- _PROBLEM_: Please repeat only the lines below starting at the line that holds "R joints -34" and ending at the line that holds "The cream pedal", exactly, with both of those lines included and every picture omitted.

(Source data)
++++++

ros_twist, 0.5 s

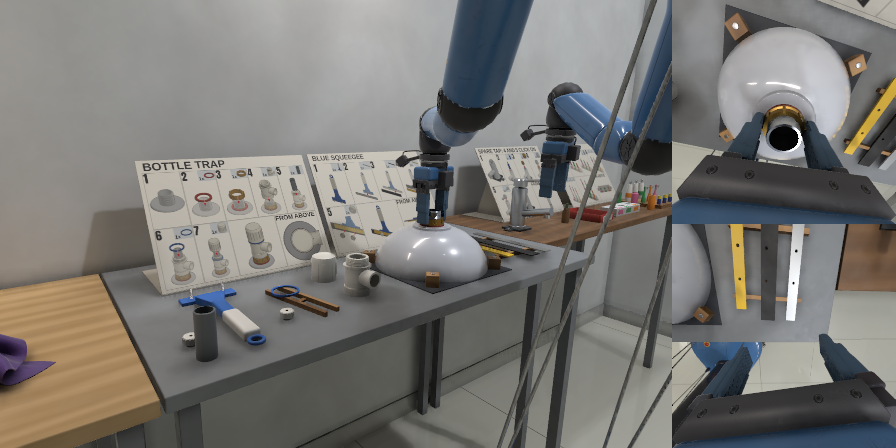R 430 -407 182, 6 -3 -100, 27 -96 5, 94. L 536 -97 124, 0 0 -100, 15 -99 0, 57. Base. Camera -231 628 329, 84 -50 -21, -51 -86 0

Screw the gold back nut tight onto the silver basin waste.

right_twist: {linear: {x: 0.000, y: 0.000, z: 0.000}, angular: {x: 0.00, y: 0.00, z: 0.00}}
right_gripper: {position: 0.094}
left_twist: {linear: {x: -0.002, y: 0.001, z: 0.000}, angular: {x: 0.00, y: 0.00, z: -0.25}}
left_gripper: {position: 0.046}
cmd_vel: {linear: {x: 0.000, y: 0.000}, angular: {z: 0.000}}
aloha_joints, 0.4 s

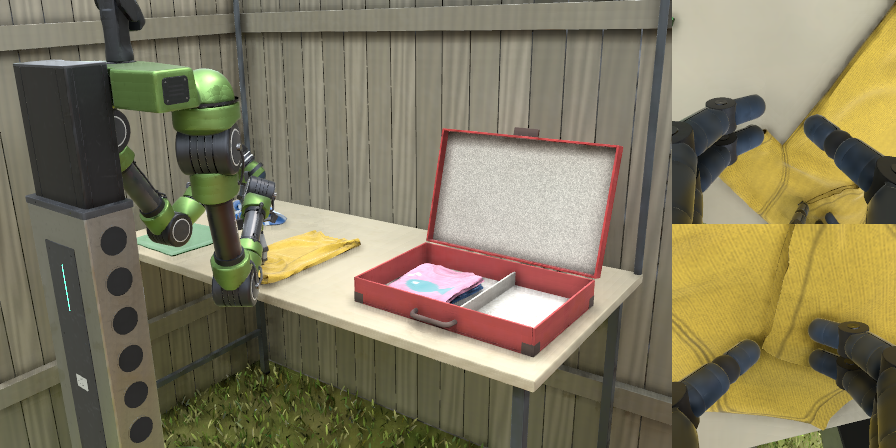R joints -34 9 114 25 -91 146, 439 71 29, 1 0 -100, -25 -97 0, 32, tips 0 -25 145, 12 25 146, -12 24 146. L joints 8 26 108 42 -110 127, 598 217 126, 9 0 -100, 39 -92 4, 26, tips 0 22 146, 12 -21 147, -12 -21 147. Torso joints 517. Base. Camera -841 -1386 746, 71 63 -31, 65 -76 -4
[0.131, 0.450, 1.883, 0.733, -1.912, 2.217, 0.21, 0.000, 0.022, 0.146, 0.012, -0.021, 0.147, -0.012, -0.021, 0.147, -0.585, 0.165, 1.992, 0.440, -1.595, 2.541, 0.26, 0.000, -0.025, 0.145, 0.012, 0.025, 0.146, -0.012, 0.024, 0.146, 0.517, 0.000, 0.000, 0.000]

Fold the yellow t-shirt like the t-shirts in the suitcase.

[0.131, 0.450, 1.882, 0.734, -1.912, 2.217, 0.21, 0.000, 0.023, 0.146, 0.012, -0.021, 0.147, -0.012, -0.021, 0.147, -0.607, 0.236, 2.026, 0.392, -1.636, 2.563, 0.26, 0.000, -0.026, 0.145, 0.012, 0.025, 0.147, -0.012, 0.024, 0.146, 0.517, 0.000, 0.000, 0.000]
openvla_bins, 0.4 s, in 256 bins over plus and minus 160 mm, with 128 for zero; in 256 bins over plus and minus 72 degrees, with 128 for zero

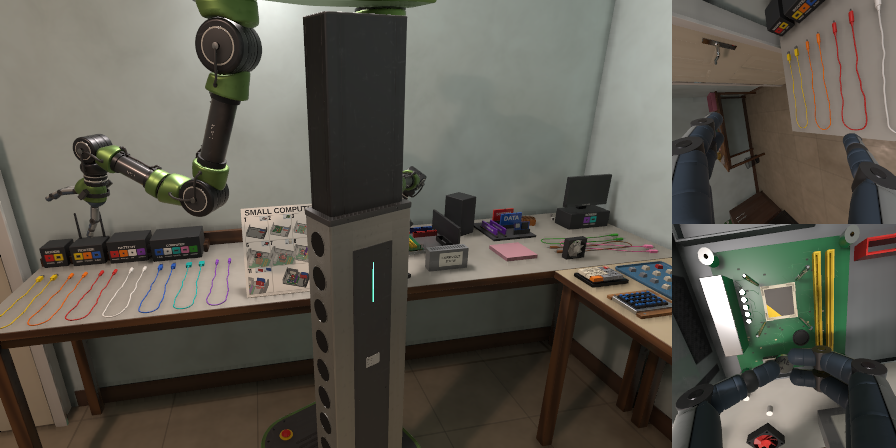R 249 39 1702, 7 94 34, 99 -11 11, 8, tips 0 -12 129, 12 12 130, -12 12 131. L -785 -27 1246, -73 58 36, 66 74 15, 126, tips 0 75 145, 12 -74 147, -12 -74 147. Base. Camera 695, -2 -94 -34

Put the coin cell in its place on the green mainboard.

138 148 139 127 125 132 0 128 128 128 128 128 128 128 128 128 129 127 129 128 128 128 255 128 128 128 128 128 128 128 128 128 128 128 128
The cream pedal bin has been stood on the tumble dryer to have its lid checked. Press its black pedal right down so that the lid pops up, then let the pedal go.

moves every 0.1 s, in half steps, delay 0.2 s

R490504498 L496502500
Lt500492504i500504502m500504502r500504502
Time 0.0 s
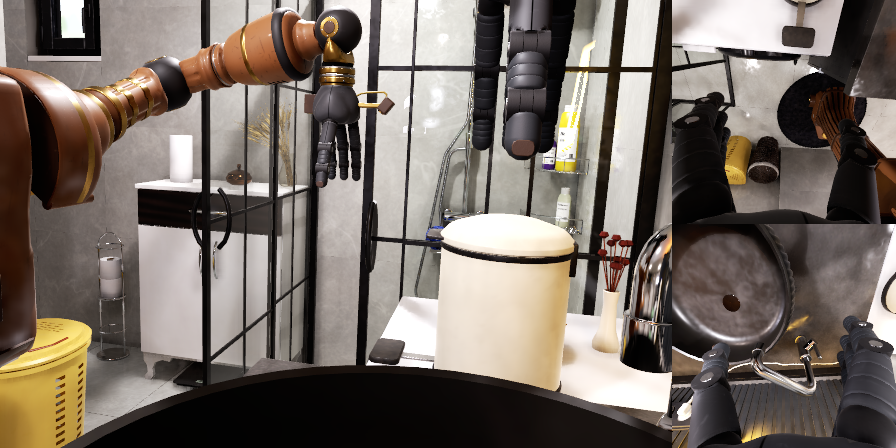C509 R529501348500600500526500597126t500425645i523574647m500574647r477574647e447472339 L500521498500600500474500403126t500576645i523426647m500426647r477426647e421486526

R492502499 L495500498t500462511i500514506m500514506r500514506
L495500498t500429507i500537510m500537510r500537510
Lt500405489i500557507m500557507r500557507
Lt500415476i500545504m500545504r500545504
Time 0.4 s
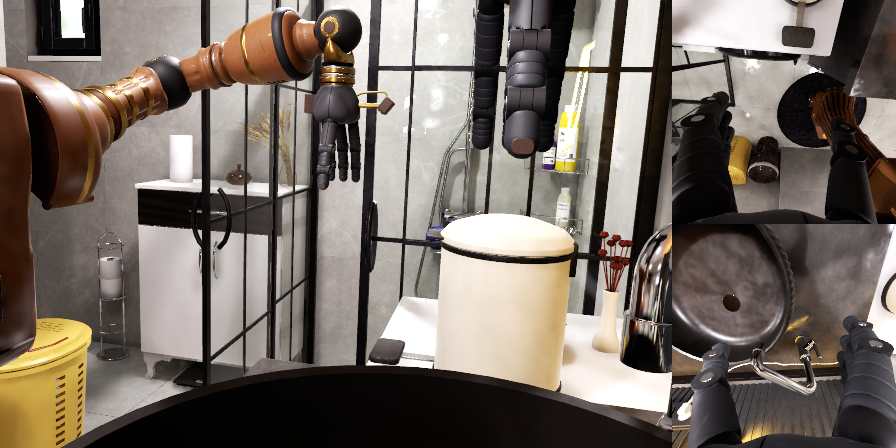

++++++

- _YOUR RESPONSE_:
R joints -34 9 114 25 -91 146, 439 71 29, 1 0 -100, -25 -97 0, 32, tips 0 -25 145, 12 25 146, -12 24 146. L joints 8 26 108 42 -110 127, 598 217 126, 9 0 -100, 39 -92 4, 26, tips 0 22 146, 12 -21 147, -12 -21 147. Torso joints 517. Base. Camera -841 -1386 746, 71 63 -31, 65 -76 -4
[0.131, 0.450, 1.883, 0.733, -1.912, 2.217, 0.21, 0.000, 0.022, 0.146, 0.012, -0.021, 0.147, -0.012, -0.021, 0.147, -0.585, 0.165, 1.992, 0.440, -1.595, 2.541, 0.26, 0.000, -0.025, 0.145, 0.012, 0.025, 0.146, -0.012, 0.024, 0.146, 0.517, 0.000, 0.000, 0.000]

Fold the yellow t-shirt like the t-shirts in the suitcase.

[0.131, 0.450, 1.882, 0.734, -1.912, 2.217, 0.21, 0.000, 0.023, 0.146, 0.012, -0.021, 0.147, -0.012, -0.021, 0.147, -0.607, 0.236, 2.026, 0.392, -1.636, 2.563, 0.26, 0.000, -0.026, 0.145, 0.012, 0.025, 0.147, -0.012, 0.024, 0.146, 0.517, 0.000, 0.000, 0.000]
openvla_bins, 0.4 s, in 256 bins over plus and minus 160 mm, with 128 for zero; in 256 bins over plus and minus 72 degrees, with 128 for zero

R 249 39 1702, 7 94 34, 99 -11 11, 8, tips 0 -12 129, 12 12 130, -12 12 131. L -785 -27 1246, -73 58 36, 66 74 15, 126, tips 0 75 145, 12 -74 147, -12 -74 147. Base. Camera 695, -2 -94 -34

Put the coin cell in its place on the green mainboard.

138 148 139 127 125 132 0 128 128 128 128 128 128 128 128 128 129 127 129 128 128 128 255 128 128 128 128 128 128 128 128 128 128 128 128
The cream pedal bin has been stood on the tumble dryer to have its lid checked. Press its black pedal right down so that the lid pops up, then let the pedal go.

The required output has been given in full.